Personal information
- Nationality: German
- Born: 24 January 2000 (age 26)

Sport
- Country: Germany
- Sport: Open water swimming
- Event: 5 km
- Club: SV Würzburg 05

Medal record
Women's swimming
Representing Germany
World Championships
| Gold medal – first place | 2019 Gwangju | Team event |
| Gold medal – first place | 2022 Budapest | Team event |
| Silver medal – second place | 2022 Budapest | 25 km open water |
European Championships
| Gold medal – first place | 2020 Budapest | 25 km open water |
| Silver medal – second place | 2020 Budapest | Team relay |
| Silver medal – second place | 2024 Belgrade | 25 km open water |
| Bronze medal – third place | 2025 Stari Grad | 3 km open water |
| Bronze medal – third place | 2025 Stari Grad | 10 km open water |

= Lea Boy =

German open water swimmer (born 2000)

Lea Boy (born 24 January 2000) is a German open water swimmer.
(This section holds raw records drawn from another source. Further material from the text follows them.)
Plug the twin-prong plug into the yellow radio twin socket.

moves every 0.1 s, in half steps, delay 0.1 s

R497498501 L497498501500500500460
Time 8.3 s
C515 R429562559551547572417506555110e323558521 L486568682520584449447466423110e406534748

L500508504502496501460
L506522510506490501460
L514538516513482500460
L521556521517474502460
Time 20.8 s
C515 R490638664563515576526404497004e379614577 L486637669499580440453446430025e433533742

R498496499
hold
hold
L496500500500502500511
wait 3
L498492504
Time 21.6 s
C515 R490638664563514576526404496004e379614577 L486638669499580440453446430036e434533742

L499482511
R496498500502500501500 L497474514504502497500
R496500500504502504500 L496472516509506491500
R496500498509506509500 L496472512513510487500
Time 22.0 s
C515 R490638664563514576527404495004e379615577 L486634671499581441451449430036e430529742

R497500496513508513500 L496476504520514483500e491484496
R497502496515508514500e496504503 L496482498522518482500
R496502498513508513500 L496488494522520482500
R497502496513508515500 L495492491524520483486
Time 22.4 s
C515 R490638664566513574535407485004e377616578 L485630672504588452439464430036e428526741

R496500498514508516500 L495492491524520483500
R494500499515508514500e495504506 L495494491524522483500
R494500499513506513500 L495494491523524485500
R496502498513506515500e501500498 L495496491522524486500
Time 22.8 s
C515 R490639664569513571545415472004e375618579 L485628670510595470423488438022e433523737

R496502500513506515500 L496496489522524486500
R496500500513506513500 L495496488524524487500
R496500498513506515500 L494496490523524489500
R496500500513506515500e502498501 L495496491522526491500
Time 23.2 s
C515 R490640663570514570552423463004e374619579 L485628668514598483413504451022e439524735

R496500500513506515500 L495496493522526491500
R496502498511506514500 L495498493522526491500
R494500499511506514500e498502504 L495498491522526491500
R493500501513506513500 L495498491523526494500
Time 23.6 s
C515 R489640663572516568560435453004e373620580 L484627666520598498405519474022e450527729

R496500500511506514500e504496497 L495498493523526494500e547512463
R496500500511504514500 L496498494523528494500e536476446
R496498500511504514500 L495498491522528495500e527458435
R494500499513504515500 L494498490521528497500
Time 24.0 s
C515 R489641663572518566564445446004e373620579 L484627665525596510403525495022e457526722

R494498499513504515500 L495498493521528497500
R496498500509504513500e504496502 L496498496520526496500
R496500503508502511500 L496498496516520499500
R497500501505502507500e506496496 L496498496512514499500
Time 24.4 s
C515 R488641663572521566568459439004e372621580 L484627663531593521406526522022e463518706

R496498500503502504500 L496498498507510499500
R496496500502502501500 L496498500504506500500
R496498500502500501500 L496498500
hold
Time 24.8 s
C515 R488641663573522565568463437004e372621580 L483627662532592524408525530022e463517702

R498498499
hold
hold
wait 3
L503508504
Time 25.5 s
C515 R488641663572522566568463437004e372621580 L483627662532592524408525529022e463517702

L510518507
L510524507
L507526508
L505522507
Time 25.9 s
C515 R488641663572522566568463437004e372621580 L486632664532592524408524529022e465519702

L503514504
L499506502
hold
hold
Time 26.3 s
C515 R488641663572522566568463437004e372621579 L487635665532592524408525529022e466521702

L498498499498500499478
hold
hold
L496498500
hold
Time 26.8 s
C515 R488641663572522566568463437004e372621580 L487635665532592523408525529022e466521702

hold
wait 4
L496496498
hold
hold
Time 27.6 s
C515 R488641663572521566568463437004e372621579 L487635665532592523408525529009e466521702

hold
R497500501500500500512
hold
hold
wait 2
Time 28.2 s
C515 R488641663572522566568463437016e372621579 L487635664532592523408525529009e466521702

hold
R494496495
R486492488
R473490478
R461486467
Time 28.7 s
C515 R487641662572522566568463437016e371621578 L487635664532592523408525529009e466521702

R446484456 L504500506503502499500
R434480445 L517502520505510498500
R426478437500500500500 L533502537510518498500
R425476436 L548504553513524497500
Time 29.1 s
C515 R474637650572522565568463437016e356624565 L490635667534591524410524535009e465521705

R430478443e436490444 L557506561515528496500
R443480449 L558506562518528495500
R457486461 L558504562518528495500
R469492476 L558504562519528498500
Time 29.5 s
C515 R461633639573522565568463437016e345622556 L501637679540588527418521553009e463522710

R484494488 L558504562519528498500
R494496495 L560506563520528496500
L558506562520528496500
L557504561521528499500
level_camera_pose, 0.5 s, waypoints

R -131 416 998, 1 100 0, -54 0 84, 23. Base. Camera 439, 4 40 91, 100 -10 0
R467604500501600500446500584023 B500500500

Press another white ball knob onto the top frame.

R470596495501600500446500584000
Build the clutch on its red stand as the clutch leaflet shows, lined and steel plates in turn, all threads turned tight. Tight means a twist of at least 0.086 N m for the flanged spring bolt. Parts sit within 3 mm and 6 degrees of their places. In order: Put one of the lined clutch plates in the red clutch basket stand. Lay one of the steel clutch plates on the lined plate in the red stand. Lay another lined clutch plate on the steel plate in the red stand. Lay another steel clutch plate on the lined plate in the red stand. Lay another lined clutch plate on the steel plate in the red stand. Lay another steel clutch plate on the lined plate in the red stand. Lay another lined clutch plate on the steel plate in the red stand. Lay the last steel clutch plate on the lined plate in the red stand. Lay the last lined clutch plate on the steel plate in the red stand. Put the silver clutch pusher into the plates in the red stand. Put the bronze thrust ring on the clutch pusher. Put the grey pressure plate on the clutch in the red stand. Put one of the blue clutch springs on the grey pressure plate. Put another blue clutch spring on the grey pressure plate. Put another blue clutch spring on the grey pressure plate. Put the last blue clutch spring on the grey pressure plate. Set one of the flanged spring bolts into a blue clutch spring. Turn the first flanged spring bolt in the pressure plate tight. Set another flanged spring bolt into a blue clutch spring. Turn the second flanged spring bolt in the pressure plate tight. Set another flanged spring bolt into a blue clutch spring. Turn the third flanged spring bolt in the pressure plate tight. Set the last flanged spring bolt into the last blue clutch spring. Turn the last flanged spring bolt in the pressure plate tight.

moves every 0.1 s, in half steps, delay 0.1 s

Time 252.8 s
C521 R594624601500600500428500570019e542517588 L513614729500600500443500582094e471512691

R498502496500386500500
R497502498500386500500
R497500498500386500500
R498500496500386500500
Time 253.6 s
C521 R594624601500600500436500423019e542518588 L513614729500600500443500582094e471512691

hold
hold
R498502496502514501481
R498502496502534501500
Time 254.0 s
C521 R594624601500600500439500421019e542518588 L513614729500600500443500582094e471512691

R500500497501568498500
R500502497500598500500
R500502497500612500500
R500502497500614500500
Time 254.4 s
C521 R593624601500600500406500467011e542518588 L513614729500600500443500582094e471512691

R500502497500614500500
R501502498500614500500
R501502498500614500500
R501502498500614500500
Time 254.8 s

In 2018, she finished in 12th place in the women's 5 km at the 2018 European Aquatics Championships.

She participated at the 2019 World Aquatics Championships, winning a medal.

In 2019, she represented the Germany at the 2019 World Aquatics Championships in Gwangju, South Korea. She competed in the women's 25 km event and she finished in 12th place.